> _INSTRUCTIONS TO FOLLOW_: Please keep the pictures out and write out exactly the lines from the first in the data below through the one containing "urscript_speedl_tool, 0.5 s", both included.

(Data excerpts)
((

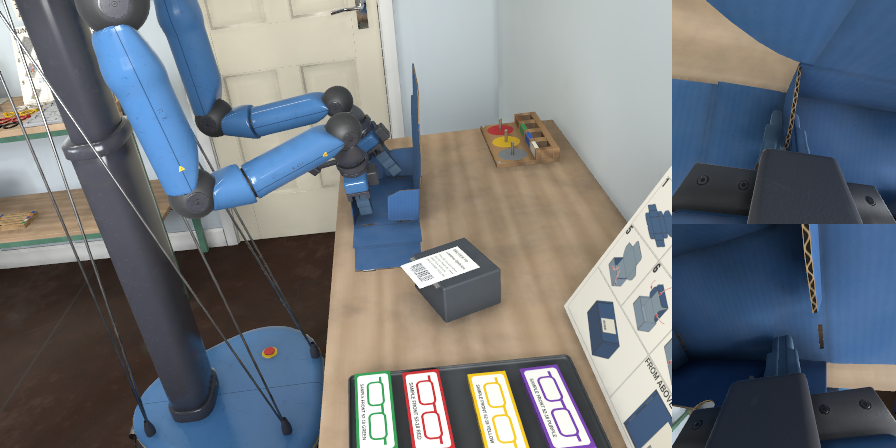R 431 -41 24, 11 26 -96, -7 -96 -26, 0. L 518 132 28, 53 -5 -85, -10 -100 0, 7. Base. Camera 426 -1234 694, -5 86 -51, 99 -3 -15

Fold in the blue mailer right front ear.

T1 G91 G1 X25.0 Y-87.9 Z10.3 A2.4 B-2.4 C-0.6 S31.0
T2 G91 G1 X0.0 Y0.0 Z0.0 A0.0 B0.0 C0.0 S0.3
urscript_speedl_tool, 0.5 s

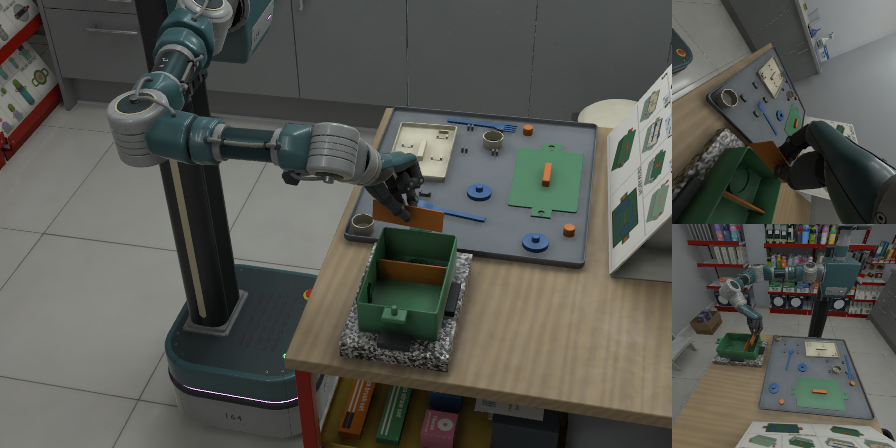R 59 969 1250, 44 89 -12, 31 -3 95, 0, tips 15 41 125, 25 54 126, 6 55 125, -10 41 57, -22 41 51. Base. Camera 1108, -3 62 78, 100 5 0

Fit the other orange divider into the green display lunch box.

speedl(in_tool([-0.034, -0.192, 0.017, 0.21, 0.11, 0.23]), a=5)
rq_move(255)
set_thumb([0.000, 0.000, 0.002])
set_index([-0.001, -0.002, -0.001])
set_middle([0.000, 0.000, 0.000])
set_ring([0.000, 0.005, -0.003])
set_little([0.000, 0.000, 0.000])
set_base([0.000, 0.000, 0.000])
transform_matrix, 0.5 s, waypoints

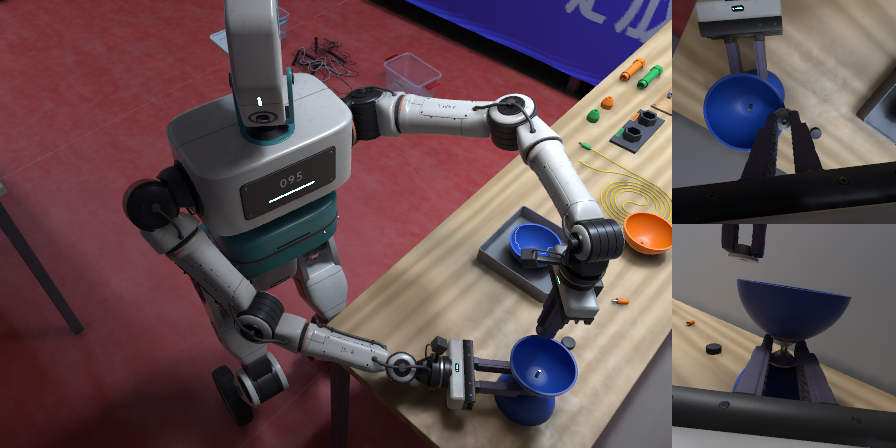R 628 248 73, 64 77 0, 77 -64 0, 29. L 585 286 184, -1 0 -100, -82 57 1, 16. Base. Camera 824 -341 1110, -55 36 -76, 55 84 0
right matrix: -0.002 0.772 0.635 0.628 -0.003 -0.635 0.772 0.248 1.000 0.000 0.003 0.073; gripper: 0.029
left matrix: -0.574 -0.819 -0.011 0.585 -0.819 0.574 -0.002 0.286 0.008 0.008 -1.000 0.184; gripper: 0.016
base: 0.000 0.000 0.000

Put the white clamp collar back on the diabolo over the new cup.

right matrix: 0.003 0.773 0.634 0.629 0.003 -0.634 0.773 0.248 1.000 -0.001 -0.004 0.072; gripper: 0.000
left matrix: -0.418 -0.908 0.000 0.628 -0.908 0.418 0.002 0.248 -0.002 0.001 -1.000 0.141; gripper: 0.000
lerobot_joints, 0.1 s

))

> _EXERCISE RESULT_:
R 431 -41 24, 11 26 -96, -7 -96 -26, 0. L 518 132 28, 53 -5 -85, -10 -100 0, 7. Base. Camera 426 -1234 694, -5 86 -51, 99 -3 -15

Fold in the blue mailer right front ear.

T1 G91 G1 X25.0 Y-87.9 Z10.3 A2.4 B-2.4 C-0.6 S31.0
T2 G91 G1 X0.0 Y0.0 Z0.0 A0.0 B0.0 C0.0 S0.3
urscript_speedl_tool, 0.5 s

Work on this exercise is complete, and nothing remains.